For my dog and me, our easily paced meandering among old and faded stones was a way to pass a pleasant hour on a sunny day in February. Not knowing any of the people buried beneath my feet I hardly connected their names to the fact that their actual mortal remains lay under the grass.
On that same day, at St. Edward the Confessor Church just down the road two young ladies, sisters, had their funeral, the result of a tragic automobile accident the weekend before. I did not know them, but they were both graduates of Newark Catholic High School. I am sure that the service was an emotional service. Both women had long lives ahead of them cut short by a driver of another car crossing the center line.
When this thought came to me, I stopped and offered a prayer for them and their family. Then it occurred to me that every person laid to rest underneath my feet, from the first infant to Mr. Bryant, were similarly mourned by loved ones. No matter the cause of death, the passing of our loved ones is a sad affair.

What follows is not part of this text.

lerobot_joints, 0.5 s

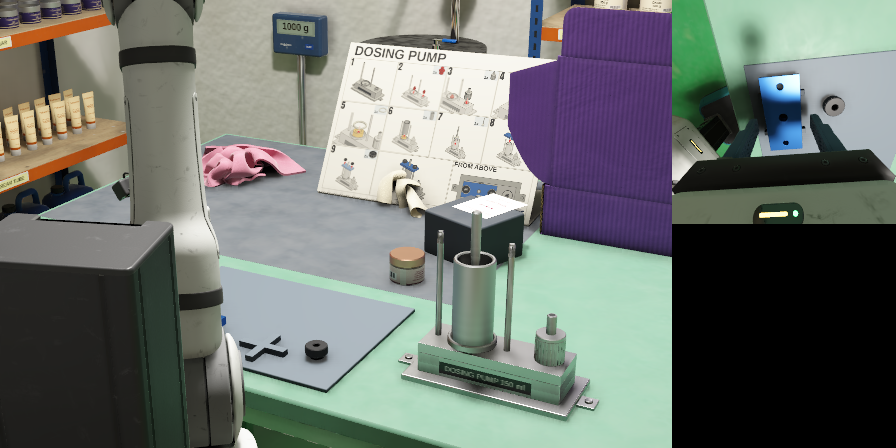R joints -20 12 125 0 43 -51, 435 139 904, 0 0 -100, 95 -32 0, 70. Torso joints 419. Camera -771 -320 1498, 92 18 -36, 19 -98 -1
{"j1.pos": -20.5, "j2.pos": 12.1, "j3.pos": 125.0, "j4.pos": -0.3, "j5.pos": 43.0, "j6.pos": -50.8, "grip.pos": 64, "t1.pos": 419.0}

In time, the relatives of the men and women buried at the Old Colony Grounds passed away as well. For some of the oldest burials, many generations of mourners have, in time, been the ones mourned.
My father passed away five years after my mother. He was a man of deep faith but in his times of doubt he would ask, “Will I see your mother again?” In time, the memories that my siblings and I have for our wonderful parents will pass when we do. My grandchildren will know their names, and will have pictures of them, perhaps a piece of memorabilia. Their grandchildren will know even less. They may take an historical visit to St. Joseph Cemetery to learn the names and dates of their ancestors, but they won’t know my mom’s favorite saying, “It is what it is,” or the way my dad could tell a joke.
This is where our faith comes in to give us comfort. I have no doubt that my mother and father are reunited in death and that one day, I will be reunited with them. Perhaps I will meet my ancestors as well or residents of the graveyard in Granville. Death has an immediate sting for those who survive. Eternity with God is truly forever.